Recently, the American Medical Association (AMA) published the Overdose Epidemic Report 2023, outlining actions that have been taken by physicians to help end the opioid overdose and death epidemic, as well as what still needs to be done.
The report starts out by noting that “the drug-related overdose epidemic is deadlier than ever,” even as opioid prescriptions decreased for the 13th consecutive year. This is because overdose and death related to illicitly manufactured fentanyl, methamphetamine, and cocaine increased while xylazine and other toxic synthetic adulterants pose new challenges.
The AMA also notes that while the AMA Substance Use and Pain Care Task Force continues to “advance evidence-based recommendations for policymakers and physicians” to help end the opioid epidemic, “positive strides are hindered by a lack of meaningful implementation and enforcement of policies that support affordable, accessible and evidence-backed care for patients with substance use disorders, pain or those needing harm reduction services like naloxone, syringes and fentanyl test strips.” AMA further states that it is “Black and Brown communities, pregnant individuals, and youth” that are disproportionately impacted and dying at increased rates compared to other population groups.
The report acknowledges that physicians and other health care professionals have greatly reduced opioid prescribing in nearly every state – by almost 50% on a national level and that state prescription drug monitoring programs (PDMPs) are used in every state.

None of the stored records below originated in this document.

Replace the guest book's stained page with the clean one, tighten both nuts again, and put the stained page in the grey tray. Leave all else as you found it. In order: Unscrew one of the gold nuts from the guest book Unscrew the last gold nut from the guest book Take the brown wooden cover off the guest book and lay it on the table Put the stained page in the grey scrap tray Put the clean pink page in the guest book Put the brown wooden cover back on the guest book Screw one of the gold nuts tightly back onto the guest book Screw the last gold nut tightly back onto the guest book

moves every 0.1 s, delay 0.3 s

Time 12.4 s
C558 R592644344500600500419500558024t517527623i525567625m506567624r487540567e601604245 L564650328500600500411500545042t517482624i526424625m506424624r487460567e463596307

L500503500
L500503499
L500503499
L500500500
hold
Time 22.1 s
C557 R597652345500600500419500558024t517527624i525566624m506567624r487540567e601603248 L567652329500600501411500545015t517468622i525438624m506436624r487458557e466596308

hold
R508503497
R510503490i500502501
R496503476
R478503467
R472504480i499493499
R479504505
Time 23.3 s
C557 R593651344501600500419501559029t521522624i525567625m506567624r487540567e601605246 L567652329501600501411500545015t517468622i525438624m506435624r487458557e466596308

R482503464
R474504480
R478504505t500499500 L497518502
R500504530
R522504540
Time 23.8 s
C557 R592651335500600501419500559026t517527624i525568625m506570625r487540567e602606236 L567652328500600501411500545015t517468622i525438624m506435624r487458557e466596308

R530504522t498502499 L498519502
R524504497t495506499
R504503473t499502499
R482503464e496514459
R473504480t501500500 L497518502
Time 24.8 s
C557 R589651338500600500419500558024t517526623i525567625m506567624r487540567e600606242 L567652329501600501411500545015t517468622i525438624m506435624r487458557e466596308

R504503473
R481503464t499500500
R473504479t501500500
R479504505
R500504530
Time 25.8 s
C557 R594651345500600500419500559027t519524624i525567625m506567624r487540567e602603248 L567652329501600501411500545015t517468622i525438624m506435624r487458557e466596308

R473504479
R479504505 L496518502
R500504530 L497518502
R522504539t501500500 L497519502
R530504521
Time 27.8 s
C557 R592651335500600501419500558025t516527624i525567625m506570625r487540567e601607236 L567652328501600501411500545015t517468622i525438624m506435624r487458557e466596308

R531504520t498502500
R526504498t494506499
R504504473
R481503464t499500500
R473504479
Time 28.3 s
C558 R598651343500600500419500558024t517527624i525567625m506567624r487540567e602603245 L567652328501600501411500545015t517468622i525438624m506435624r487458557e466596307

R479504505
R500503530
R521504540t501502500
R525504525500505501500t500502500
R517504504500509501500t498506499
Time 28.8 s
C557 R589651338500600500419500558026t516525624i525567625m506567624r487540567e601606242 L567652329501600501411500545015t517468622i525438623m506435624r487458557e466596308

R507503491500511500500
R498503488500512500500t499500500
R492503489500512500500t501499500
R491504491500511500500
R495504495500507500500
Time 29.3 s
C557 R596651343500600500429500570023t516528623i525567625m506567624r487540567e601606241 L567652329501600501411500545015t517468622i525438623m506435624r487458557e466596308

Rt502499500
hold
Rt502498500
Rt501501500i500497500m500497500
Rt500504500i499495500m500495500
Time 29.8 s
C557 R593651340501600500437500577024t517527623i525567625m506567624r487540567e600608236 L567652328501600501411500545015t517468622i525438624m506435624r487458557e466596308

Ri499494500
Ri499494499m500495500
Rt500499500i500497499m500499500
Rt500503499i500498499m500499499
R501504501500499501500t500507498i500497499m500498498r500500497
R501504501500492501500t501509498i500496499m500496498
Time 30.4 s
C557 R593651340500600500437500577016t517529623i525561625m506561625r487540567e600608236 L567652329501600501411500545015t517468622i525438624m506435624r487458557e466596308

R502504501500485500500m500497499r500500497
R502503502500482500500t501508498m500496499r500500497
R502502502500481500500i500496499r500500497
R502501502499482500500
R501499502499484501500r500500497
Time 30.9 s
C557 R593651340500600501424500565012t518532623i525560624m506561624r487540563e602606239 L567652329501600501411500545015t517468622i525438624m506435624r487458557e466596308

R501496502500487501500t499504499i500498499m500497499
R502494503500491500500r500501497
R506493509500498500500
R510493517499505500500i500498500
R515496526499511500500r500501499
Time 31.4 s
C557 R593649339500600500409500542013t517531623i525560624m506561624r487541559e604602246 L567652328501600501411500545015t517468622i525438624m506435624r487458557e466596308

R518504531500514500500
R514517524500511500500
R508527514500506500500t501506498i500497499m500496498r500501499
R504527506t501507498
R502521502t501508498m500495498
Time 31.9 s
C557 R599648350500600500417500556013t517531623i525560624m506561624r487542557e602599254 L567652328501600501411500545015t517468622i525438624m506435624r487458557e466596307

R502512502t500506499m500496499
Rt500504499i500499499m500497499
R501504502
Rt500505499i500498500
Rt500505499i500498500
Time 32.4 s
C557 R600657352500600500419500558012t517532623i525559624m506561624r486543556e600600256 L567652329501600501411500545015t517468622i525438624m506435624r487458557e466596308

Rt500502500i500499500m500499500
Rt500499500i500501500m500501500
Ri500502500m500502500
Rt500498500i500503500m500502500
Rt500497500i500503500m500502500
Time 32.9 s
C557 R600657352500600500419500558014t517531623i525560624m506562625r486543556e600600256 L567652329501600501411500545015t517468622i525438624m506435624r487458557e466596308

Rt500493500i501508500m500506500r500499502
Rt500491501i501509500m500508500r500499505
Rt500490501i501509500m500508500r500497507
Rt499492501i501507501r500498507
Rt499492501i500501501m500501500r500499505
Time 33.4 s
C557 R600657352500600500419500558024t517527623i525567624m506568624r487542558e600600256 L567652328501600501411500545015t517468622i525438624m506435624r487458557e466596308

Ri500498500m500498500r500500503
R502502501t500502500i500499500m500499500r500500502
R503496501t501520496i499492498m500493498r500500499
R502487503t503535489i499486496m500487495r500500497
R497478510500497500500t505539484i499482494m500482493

However, reductions in opioid prescribing have not led to fewer drug-related mortality cases, “primarily due to illicitly manufactured fentanyl, fentanyl analogs, stimulants and other substances.”
What Else Can Be Done?
The AMA encourages all states to decriminalize drug checking supplies that test for illicit fentanyl and other adulterants, such as fentanyl test strips, as well as reform Good Samaritan statutes to protect those who overdose or those who seek help during an overdose event. Additionally, the AMA continues to urge physicians to educate patients on naloxone and prescribe it to patients who are at risk of overdose. The AMA believes that through increased access to evidence-based treatment, outcomes will be improved and mortality reduced.
The AMA also notes that there are still data gaps that limit the ability to pursue evidence-based public health outcomes and that despite state, national, and federal stakeholders working together to improve surveillance efforts, the efforts tend to lag “several months behind current data trends.”
The AMA makes several recommendations at the conclusion of the report, including the need to remove barriers to evidence-based care for patients with a substance use disorder and as well as remove barriers to medications for opioid use disorders and treatment for substance use disorders and co-occurring mental illness in the jails and prisons throughout the country. The AMA also recommends that systems be developed and implemented to collect timely, adequate, and standardized data to help identify at-risk populations, better understand polysubstance drug use, and implement public health interventions that address removing structural and racial inequities.